De acordo com informações da Polícia Militar, ao tentarem abordar o homem na região de Guaianases, ele resistiu e, supostamente, disparou contra os policiais, que reagiram. O suspeito foi atingido e levado a uma unidade de saúde, mas não sobreviveu aos ferimentos. A ocorrência foi registrada no 68º Distrito Policial, localizado no Lageado.
A Polícia Militar informou que a eventual participação do homem na tentativa de homicídio contra o oficial será investigada pela polícia judiciária. O tenente Ronickson Pimentel foi alvo dos criminosos no último sábado (27) enquanto estava parado em um semáforo em São Caetano do Sul, na Grande São Paulo. Ele foi surpreendido por dois indivíduos que se aproximaram em uma motocicleta e dispararam contra ele.
Após o ataque, Ronickson foi socorrido por um helicóptero Águia e atualmente se encontra internado na Unidade de Terapia Intensiva (UTI) do Hospital Estadual Mário Covas, em Santo André. A situação do policial é grave, e ele continua sob cuidados médicos intensivos.
Em relação ao atentado, dois homens foram presos temporariamente no domingo (28) e são investigados por terem fornecido apoio logístico aos atiradores, que continuam foragidos. Na quarta-feira, as autoridades também identificaram o suspeito que realizou os disparos contra o tenente.
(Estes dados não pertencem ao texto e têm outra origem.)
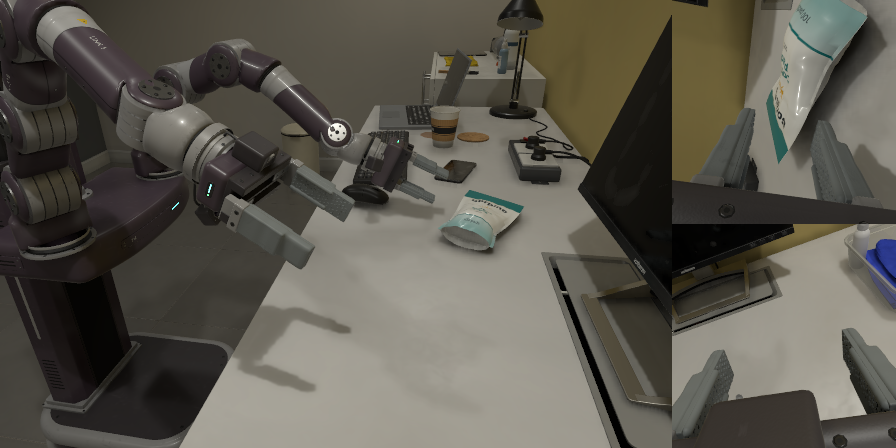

O secretário da Segurança Pública, Nico Gonçalves, destacou que as investigações revelaram que um dos suspeitos monitorava a residência do policial antes do atentado, uma atividade que teria ocorrido cerca de três meses antes do ataque. Documentos obtidos pela investigação indicam que a ação criminosa foi complexa, envolvendo a utilização de três veículos para dar suporte aos atiradores, facilitar a fuga e ocultar provas.